Essai
Nouvelle parution
S. Chiche, Personne(s). D'après Le Livre de l'intranquillité de Fernando Pessoa

S. Chiche, Personne(s). D'après Le Livre de l'intranquillité de Fernando Pessoa

Publié le par Marc Escola

Personne(s) - D'après Le Livre de l'intranquillité de Fernando Pessoa
Sarah Chiche


DATE DE PARUTION : 11/10/13 EDITEUR : Cécile Defaut (Editions) COLLECTION : Le livre la vie ISBN : 978-2-35018-342-8 EAN : 9782350183428 PRÉSENTATION : Broché NB. DE PAGES : 164 p.

Retranché dans ses rêveries, un homme rédige le journal de bord fragmenté d'une collection de sensations qu'il se risque parfois à appeler : existence. Plus Bernardo Soares s'abîme dans la contemplation sans fin des paysages de son âme, plus il se regarde et se regarde se regarder, plus nous regardons cet homme regarder le gouffre en lui, plus Le Livre de l'intranquillité nous regarde et regarde le gouffre en nous.

En 1805, Hegel écrit : " L'homme est cette nuit, ce néant vide qui contient tout dans la simplicité de cette nuit, une richesse de représentations, d'images infiniment multiples dont aucune précisément ne lui vient à l'esprit, ou qui ne sont pas en tant que réelles et présentes [...]. C'est cette nuit qu'on découvre quand on regarde un homme au fond des yeux, on plonge par son regard dans une nuit qui devient effroyable, c'est la nuit du monde qui s'avance ici à la rencontre de chacun.

" Oui, la nuit de Bernardo Soares, c'est bien la nôtre. Examiner ce en quoi j'ai été fabriquée et transformée par Le Livre de l'intranquillité, m'oblige, non parce que je le souhaite, mais parce que tout m'y pousse, à citer ce fragment atroce, qui recouvre et écrase ma tentative : " Réaliser une oeuvre pour, une fois réalisée, s'apercevoir qu'elle ne vaut rien, c'est une tragédie pour l'âme. C'en est une bien plus grande lorsqu'on sait que cette oeuvre est encore la meilleure que l'on pouvait réaliser.

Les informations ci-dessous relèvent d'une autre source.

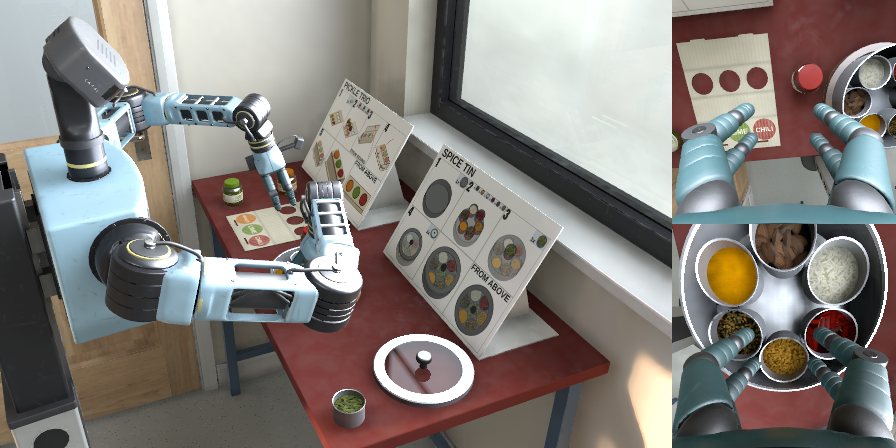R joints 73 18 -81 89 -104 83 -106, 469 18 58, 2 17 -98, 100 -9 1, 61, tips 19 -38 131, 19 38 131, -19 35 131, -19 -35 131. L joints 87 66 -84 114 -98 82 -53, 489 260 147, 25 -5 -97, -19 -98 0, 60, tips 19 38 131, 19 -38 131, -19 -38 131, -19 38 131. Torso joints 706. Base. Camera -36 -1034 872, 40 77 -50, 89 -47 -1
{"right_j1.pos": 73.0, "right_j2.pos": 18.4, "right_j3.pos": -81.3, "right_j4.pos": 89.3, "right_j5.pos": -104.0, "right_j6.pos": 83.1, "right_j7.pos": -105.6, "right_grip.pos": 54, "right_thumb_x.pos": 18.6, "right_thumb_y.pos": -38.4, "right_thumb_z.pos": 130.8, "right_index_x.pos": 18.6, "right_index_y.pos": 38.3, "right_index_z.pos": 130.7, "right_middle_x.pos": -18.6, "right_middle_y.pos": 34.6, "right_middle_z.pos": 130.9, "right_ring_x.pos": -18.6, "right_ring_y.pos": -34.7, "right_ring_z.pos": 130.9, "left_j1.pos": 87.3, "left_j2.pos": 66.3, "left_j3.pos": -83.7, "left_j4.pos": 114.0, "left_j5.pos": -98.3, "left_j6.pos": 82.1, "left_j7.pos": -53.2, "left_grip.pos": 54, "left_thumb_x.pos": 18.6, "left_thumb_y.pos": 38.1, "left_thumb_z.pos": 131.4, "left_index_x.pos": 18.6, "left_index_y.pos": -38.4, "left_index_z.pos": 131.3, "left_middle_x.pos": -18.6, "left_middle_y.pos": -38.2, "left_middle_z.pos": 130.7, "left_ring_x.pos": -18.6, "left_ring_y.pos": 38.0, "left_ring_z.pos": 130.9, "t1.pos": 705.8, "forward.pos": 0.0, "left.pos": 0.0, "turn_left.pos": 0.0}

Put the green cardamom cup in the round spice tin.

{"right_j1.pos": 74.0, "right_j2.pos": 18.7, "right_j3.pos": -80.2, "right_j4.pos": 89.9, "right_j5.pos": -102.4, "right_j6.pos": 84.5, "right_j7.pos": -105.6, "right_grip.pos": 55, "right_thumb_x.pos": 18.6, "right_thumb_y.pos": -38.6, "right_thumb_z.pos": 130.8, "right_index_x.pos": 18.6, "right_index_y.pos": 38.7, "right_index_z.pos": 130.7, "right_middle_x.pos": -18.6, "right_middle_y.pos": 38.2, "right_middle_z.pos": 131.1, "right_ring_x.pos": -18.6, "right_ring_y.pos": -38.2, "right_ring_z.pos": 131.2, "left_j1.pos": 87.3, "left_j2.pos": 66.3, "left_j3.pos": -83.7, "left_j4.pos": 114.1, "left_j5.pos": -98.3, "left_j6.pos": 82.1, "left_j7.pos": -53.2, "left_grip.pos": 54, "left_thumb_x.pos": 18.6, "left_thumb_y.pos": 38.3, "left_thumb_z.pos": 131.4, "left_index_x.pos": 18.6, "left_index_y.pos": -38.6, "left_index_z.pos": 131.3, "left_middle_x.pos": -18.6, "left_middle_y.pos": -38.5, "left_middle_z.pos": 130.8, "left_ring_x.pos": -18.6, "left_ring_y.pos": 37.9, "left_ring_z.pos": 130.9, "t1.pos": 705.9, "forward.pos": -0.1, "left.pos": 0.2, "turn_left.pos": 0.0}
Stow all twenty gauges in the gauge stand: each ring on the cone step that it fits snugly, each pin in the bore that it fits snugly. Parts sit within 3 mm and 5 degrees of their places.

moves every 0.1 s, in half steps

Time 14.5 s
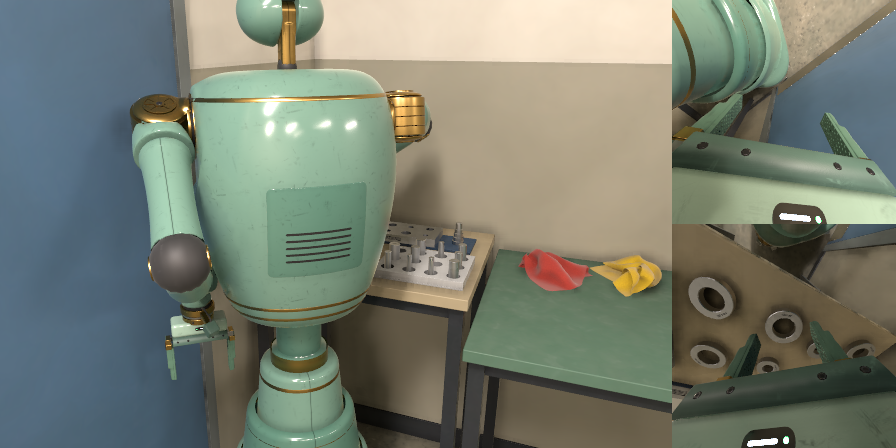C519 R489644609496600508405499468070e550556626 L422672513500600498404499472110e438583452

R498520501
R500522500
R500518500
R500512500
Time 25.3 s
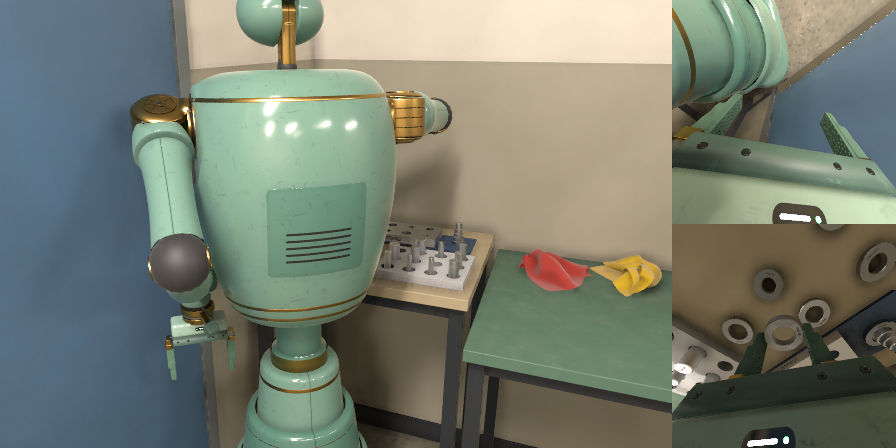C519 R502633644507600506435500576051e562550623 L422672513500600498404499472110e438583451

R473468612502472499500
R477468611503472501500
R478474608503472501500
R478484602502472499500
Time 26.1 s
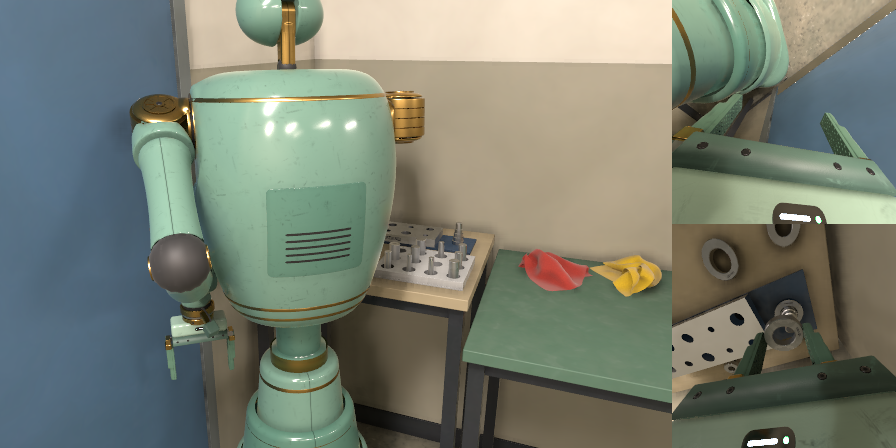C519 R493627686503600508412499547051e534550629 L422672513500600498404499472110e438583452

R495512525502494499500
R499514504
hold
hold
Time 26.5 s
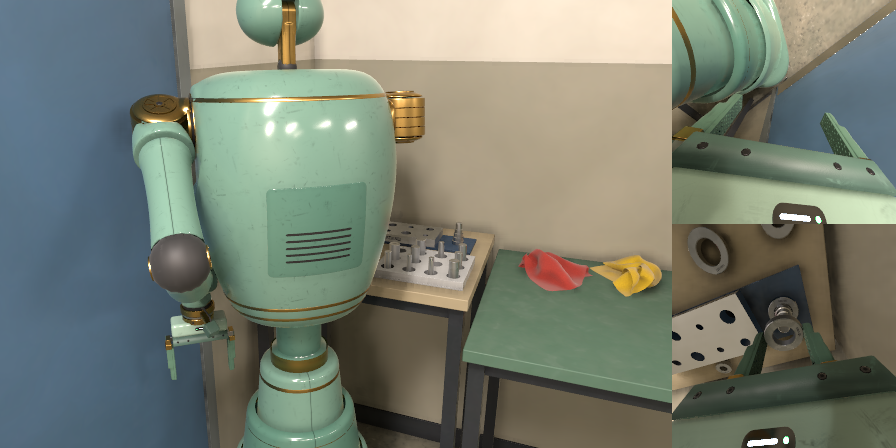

Mais, alors qu'on s'apprête à écrire, savoir à l'avance que votre oeuvre sera fatalement imparfaite et ratée ; au fur et à mesure qu'on écrit, constater qu'elle est effectivement imparfaite et ratée - voilà le maximum de torture et d'humiliation que peut endurer notre esprit [...] ". Savoir qu'on n'arrivera jamais à émuler l'oeuvre somptueuse qui s'est livrée comme le visage du pire, et que, sous ce visage, même le masque de Fernando Pessoa est hors d'atteinte, redouble la mélancolie.

Et c'est précisément de mélancolie, d'ombres, de fenêtres et de fragmentation dont il sera aussi question ici.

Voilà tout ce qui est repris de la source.